Just over 70 per cent of respondents favoured revoking the Article 50 exit process altogether. By contrast, this was only the fifth most popular option among MPs in Wednesday’s “indicative votes” on Brexit options, with a total of 184 votes for and 293 against.
“The whole process was too flawed to be taken seriously, in so serious a matter,” wrote Philip Sturdy, one of the readers who took part in the survey. “If there is a substantial block of the electorate that still wants to campaign for leaving the EU, the sensible and proper way to handle that is to start again.”
But the FT survey was not completely discordant with the MPs’ deliberations.

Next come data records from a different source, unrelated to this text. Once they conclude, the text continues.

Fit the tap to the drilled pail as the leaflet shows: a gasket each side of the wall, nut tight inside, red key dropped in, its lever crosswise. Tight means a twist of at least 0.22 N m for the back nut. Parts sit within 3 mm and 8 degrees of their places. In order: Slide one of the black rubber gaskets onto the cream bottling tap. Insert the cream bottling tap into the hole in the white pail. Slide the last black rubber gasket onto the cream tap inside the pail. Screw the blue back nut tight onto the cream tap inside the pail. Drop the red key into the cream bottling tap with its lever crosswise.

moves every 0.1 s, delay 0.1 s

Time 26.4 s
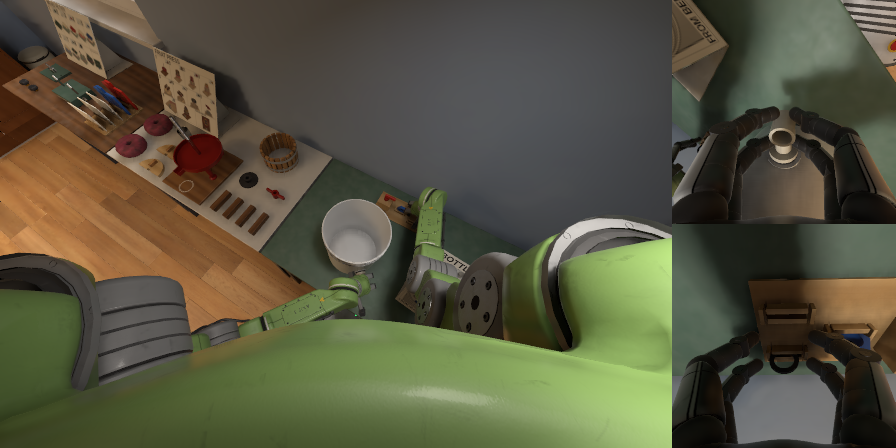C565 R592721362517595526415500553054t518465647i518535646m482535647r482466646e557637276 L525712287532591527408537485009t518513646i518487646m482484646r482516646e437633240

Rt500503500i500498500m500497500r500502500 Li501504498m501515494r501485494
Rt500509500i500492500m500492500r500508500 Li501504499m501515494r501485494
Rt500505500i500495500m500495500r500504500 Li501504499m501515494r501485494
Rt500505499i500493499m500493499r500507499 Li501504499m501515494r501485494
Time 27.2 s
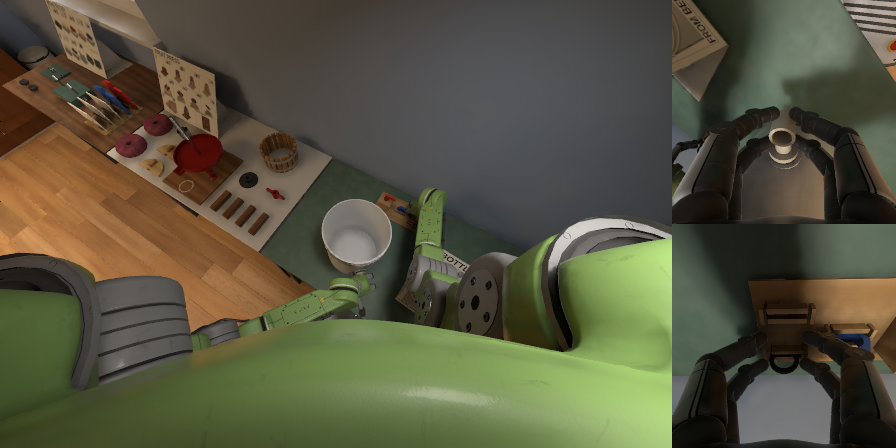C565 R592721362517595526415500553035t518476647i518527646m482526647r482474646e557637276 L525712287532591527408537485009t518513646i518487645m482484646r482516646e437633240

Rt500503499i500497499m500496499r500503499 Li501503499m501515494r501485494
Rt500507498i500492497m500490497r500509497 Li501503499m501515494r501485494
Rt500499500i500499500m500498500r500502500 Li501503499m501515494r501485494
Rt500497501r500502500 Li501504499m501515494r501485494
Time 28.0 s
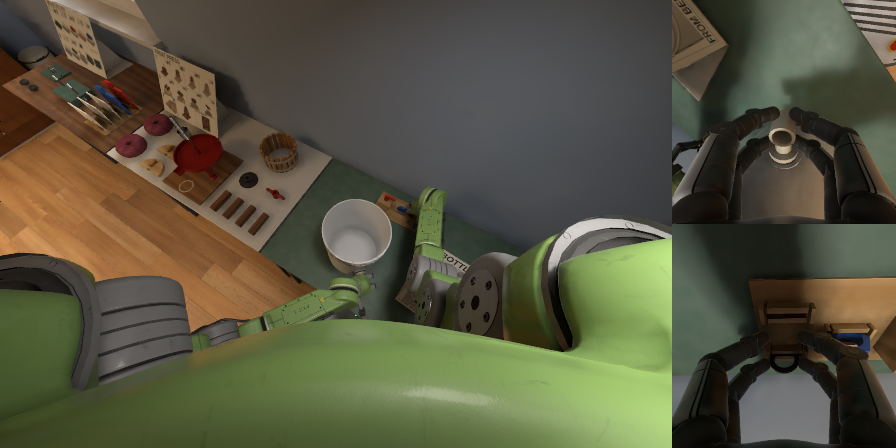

The second most popular choice among our readers was another EU referendum, with 65 per cent support. In terms of the sheer number of votes in the House of Commons, this was the most widely favoured option for MPs, with 268 votes in favour and 295 against.
“It’s the only way out,” an anonymous reader wrote. “Damage has been done and feelings will be strong for a month but soon enough we will be back to where we were before.”
It is worth noticing, however, that the option with the tightest margin in the MPs’ vote was the initiative to bolt on a customs union to prime minister Theresa May’s deal, which failed by just eight votes in parliament. That option — which could come back for parliament’s deliberations next week — was much less popular among our readers, with a mere 15 per cent backing in the survey.
(All eight options considered by MPs were voted down — but could come back for further deliberations on Monday.)
Among the FT survey, the third most popular option was the so-called Common Market 2.0 — just about the softest possible Brexit — which would keep the UK in both a customs union with the EU and the bloc’s single market. This attracted 38 per cent of votes in our poll. Among MPs, it received 188 votes for, but 283 against.
“We need to work with our neighbours,” wrote Diana Cooper, another respondent, in support of this option. “We cannot please everybody but this compromise at least stands a chance of letting us get on with our lives.”
Meanwhile, the Labour party’s plan and the hard no-deal exit were supported by a minority of respondents, at 7 per cent and 11 per cent respectively. Similarly, MPs rejected a no-deal exit by 160 votes to 400.